Abstract
This paper is set in the high-order finite-difference discretization of the Reynolds-averaged Navier-Stokes (RANS) equations, which are coupled with the turbulence model equations. Three alternative scale-providing variables for the specific dissipation rate (ω) are implemented in the framework of the Reynolds stress model (RSM) for improving its robustness. Specifically, \(g\left( { = 1/\sqrt \omega } \right)\) has natural boundary conditions and reduced spatial gradients, and a new numerical constraint is imposed on it; \(\tilde \omega \left( { = \ln \omega } \right)\) can preserve positivity and also has reduced spatial gradients; the eddy viscosity νt also has natural boundary conditions and its equation is improved in this work. The solution polynomials of the mean-flow and turbulence-model equations are both reconstructed by the weighted compact nonlinear scheme (WCNS). Moreover, several numerical techniques are introduced to improve the numerical stability of the equation system. A range of canonical as well as industrial turbulent flows are simulated to assess the accuracy and robustness of the scale-transformed models.
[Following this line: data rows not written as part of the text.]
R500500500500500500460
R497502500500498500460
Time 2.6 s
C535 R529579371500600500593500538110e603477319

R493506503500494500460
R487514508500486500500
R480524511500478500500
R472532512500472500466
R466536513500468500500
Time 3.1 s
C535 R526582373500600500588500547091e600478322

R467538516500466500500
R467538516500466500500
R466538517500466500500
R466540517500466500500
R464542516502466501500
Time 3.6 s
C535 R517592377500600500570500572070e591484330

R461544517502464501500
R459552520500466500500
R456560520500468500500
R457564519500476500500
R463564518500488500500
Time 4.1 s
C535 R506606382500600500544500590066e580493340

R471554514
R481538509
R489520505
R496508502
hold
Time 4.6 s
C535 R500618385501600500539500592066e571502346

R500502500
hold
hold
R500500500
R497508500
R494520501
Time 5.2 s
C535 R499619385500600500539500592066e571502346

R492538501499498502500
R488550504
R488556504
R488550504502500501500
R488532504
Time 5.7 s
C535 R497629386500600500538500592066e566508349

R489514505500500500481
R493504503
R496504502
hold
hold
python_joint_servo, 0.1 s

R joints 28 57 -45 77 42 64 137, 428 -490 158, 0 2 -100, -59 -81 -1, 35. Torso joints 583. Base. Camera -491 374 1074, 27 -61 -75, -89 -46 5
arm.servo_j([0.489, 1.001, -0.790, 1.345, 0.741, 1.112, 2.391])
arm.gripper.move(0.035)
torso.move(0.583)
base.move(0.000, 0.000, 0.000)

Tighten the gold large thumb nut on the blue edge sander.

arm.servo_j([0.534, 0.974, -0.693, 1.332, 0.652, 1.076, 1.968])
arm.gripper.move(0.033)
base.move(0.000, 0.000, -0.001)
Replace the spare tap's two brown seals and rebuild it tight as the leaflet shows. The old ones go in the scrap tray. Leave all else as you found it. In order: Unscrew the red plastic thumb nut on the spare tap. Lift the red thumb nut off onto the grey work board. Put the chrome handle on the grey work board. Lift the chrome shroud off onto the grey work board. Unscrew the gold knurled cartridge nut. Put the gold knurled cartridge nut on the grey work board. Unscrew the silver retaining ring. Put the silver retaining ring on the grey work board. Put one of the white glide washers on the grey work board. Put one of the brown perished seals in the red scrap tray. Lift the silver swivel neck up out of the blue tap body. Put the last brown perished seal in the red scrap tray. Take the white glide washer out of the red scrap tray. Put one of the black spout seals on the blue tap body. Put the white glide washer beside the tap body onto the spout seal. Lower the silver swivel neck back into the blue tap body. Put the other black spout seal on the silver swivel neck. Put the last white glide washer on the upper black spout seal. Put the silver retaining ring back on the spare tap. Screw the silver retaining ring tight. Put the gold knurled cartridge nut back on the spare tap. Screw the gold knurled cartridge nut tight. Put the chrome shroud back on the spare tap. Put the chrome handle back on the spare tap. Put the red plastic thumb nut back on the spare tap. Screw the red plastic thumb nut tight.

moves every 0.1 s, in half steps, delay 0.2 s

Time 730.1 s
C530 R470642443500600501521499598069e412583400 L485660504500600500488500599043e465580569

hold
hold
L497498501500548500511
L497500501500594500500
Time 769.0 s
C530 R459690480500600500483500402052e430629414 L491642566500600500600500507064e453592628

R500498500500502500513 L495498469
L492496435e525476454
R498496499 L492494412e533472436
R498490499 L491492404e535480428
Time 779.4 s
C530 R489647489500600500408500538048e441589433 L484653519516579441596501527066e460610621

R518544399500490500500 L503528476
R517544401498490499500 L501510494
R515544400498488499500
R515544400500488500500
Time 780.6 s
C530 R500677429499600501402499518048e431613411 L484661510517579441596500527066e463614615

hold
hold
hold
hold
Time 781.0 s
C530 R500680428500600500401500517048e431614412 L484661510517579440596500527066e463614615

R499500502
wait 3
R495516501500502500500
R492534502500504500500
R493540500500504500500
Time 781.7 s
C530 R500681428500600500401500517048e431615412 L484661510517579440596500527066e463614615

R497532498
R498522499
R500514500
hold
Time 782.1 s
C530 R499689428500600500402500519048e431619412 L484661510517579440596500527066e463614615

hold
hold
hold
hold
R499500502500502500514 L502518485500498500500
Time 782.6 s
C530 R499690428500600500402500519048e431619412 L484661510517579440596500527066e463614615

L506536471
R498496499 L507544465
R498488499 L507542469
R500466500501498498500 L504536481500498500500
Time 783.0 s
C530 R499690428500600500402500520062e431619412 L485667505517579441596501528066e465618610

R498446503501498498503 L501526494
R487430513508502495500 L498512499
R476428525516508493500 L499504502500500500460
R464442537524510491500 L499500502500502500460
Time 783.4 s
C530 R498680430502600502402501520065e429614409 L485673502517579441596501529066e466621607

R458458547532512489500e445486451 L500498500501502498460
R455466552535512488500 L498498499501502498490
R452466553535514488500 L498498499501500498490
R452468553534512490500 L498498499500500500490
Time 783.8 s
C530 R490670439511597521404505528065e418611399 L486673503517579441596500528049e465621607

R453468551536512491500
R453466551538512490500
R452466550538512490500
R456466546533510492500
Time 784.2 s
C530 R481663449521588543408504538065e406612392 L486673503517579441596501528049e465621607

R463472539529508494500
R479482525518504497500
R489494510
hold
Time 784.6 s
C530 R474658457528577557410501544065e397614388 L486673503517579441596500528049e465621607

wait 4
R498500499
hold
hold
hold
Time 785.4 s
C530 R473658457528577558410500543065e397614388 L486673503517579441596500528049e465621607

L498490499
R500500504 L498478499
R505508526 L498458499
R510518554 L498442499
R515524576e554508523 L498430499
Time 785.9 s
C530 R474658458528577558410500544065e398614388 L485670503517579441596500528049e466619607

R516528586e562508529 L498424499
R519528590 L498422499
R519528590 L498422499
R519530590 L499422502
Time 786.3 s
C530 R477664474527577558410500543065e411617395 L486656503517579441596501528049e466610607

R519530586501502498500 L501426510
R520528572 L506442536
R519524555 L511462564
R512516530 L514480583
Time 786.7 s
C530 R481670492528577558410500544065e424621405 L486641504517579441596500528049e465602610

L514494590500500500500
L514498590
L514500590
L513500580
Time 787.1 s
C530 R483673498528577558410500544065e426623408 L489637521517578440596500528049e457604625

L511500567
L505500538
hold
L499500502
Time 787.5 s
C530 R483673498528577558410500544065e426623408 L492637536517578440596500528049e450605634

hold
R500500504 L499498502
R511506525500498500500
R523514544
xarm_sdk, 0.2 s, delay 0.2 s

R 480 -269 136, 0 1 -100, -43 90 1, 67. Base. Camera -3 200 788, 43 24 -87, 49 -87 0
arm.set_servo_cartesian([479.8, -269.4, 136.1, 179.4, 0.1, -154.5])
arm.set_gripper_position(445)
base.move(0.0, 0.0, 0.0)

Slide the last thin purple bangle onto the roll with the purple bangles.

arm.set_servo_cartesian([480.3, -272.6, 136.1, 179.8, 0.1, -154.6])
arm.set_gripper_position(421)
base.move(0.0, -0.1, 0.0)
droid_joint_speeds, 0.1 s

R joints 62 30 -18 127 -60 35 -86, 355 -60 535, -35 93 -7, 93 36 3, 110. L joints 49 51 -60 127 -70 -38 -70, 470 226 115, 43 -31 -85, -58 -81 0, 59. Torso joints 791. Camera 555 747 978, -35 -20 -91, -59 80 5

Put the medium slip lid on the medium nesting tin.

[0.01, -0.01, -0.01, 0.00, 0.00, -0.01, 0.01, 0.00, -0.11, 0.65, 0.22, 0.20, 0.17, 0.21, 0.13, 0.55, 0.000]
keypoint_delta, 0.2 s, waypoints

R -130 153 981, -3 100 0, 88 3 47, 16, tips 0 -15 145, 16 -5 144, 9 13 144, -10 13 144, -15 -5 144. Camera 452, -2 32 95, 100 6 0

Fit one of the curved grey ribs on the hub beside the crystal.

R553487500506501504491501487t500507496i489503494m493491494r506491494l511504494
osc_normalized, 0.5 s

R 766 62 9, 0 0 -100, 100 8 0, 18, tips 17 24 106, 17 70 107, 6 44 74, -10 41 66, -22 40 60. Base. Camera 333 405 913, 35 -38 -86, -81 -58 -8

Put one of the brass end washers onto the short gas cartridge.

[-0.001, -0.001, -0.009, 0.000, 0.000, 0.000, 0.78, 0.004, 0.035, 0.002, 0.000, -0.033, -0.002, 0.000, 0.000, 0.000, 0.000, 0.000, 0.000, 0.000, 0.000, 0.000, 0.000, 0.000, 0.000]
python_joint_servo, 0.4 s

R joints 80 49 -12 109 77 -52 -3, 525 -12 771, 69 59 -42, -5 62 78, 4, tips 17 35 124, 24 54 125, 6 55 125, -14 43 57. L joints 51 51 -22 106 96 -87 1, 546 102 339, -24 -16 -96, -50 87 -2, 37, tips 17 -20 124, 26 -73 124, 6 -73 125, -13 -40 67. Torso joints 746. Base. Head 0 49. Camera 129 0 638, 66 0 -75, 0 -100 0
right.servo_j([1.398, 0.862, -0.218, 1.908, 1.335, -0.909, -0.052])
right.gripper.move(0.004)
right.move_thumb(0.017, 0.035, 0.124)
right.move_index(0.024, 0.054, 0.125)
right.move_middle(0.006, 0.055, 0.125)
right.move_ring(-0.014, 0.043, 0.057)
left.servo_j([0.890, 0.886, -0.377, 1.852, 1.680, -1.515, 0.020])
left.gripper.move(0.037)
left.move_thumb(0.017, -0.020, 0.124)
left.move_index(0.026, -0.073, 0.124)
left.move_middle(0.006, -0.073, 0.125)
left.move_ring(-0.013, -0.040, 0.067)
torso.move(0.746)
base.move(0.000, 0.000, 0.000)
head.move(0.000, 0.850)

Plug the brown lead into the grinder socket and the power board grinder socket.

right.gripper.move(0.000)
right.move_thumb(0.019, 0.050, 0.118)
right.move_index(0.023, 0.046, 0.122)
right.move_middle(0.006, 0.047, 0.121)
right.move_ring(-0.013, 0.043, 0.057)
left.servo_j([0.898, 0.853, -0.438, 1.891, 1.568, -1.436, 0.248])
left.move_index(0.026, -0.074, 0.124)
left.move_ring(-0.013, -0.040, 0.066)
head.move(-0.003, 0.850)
Numerical results show that the scale-transformed models have significantly improved robustness compared to the ω model and still keep the characteristics of RSM. Therefore, the high-order discretization of the RANS and RSM equations, which number 12 in total, can be successfully achieved.
摘要
本文的背景是对耦合湍流模型方程的雷诺平均Navier-Stokes (RANS)方程进行高阶有限差分离散. 为提高鲁棒性, 在雷诺应力模型(RSM)的框架中实现了三个比耗散率(ω)的替代尺度提供变量. 具体来说, \(g\left( { = 1/\sqrt \omega } \right)\) 具有自然边界条件和较小的空间梯度, 并对其施加了新的数值约束; \(\tilde \omega \left( { = \ln \omega } \right)\) 具有保正性, 同时也减少了空间梯度; 涡黏性νt 也有自然边界条件, 并本文中对其方程进行了改进. 平均流动方程和湍流模型方程的解多项式均由加权紧致非线性格式(WCNS)重构. 此外, 还引入了几种数值技术来提高方程组的数值稳定性. 对一系列规范和工业湍流开展模拟以评估尺度转换后模型的准确性和鲁棒性. 数值结果表明, 尺度转换后的模型与ω模型相比具有显着提高的鲁棒性, 并且仍然保持RSM的特征. 因此得以成功实现总数12个方程的RANS和RSM的高阶离散.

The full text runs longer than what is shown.